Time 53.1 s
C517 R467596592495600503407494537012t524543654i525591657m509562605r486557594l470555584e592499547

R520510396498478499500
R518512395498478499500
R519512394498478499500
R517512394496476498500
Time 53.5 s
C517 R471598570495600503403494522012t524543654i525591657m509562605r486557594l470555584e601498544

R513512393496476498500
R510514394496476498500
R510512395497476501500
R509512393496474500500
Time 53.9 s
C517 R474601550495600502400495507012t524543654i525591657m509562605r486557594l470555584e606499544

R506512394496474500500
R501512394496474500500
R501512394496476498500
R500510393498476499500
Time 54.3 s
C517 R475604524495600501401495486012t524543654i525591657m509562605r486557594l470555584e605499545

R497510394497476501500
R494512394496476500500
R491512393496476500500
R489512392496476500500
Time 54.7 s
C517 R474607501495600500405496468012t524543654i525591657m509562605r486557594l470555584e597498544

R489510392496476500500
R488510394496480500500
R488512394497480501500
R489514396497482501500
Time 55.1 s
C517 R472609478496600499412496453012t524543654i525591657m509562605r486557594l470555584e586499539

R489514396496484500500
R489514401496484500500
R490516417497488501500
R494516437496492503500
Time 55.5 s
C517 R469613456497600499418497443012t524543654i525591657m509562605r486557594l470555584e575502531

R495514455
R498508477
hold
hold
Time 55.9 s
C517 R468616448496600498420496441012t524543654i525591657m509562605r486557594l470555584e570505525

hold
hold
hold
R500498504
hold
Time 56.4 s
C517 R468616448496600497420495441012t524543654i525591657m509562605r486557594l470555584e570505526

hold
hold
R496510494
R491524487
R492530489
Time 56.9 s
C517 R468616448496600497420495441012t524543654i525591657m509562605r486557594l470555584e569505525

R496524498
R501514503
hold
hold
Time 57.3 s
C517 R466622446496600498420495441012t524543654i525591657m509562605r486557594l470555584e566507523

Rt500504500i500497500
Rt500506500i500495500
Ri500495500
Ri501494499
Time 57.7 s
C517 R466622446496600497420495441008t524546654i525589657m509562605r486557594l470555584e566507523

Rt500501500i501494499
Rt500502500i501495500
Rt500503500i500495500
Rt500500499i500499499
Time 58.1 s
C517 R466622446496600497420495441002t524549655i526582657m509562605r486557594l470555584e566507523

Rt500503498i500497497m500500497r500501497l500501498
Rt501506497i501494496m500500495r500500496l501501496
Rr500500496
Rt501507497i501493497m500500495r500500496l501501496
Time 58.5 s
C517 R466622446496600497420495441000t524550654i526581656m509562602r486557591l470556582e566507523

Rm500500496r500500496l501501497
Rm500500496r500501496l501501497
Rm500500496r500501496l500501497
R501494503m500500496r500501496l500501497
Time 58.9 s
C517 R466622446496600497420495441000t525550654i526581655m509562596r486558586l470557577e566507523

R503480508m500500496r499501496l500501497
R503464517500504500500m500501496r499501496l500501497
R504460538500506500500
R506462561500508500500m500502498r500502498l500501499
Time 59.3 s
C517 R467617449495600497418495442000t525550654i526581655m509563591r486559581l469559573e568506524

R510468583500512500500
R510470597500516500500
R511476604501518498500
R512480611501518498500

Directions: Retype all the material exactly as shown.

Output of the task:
Time 53.1 s
C517 R467596592495600503407494537012t524543654i525591657m509562605r486557594l470555584e592499547

R520510396498478499500
R518512395498478499500
R519512394498478499500
R517512394496476498500
Time 53.5 s
C517 R471598570495600503403494522012t524543654i525591657m509562605r486557594l470555584e601498544

R513512393496476498500
R510514394496476498500
R510512395497476501500
R509512393496474500500
Time 53.9 s
C517 R474601550495600502400495507012t524543654i525591657m509562605r486557594l470555584e606499544

R506512394496474500500
R501512394496474500500
R501512394496476498500
R500510393498476499500
Time 54.3 s
C517 R475604524495600501401495486012t524543654i525591657m509562605r486557594l470555584e605499545

R497510394497476501500
R494512394496476500500
R491512393496476500500
R489512392496476500500
Time 54.7 s
C517 R474607501495600500405496468012t524543654i525591657m509562605r486557594l470555584e597498544

R489510392496476500500
R488510394496480500500
R488512394497480501500
R489514396497482501500
Time 55.1 s
C517 R472609478496600499412496453012t524543654i525591657m509562605r486557594l470555584e586499539

R489514396496484500500
R489514401496484500500
R490516417497488501500
R494516437496492503500
Time 55.5 s
C517 R469613456497600499418497443012t524543654i525591657m509562605r486557594l470555584e575502531

R495514455
R498508477
hold
hold
Time 55.9 s
C517 R468616448496600498420496441012t524543654i525591657m509562605r486557594l470555584e570505525

hold
hold
hold
R500498504
hold
Time 56.4 s
C517 R468616448496600497420495441012t524543654i525591657m509562605r486557594l470555584e570505526

hold
hold
R496510494
R491524487
R492530489
Time 56.9 s
C517 R468616448496600497420495441012t524543654i525591657m509562605r486557594l470555584e569505525

R496524498
R501514503
hold
hold
Time 57.3 s
C517 R466622446496600498420495441012t524543654i525591657m509562605r486557594l470555584e566507523

Rt500504500i500497500
Rt500506500i500495500
Ri500495500
Ri501494499
Time 57.7 s
C517 R466622446496600497420495441008t524546654i525589657m509562605r486557594l470555584e566507523

Rt500501500i501494499
Rt500502500i501495500
Rt500503500i500495500
Rt500500499i500499499
Time 58.1 s
C517 R466622446496600497420495441002t524549655i526582657m509562605r486557594l470555584e566507523

Rt500503498i500497497m500500497r500501497l500501498
Rt501506497i501494496m500500495r500500496l501501496
Rr500500496
Rt501507497i501493497m500500495r500500496l501501496
Time 58.5 s
C517 R466622446496600497420495441000t524550654i526581656m509562602r486557591l470556582e566507523

Rm500500496r500500496l501501497
Rm500500496r500501496l501501497
Rm500500496r500501496l500501497
R501494503m500500496r500501496l500501497
Time 58.9 s
C517 R466622446496600497420495441000t525550654i526581655m509562596r486558586l470557577e566507523

R503480508m500500496r499501496l500501497
R503464517500504500500m500501496r499501496l500501497
R504460538500506500500
R506462561500508500500m500502498r500502498l500501499
Time 59.3 s
C517 R467617449495600497418495442000t525550654i526581655m509563591r486559581l469559573e568506524

R510468583500512500500
R510470597500516500500
R511476604501518498500
R512480611501518498500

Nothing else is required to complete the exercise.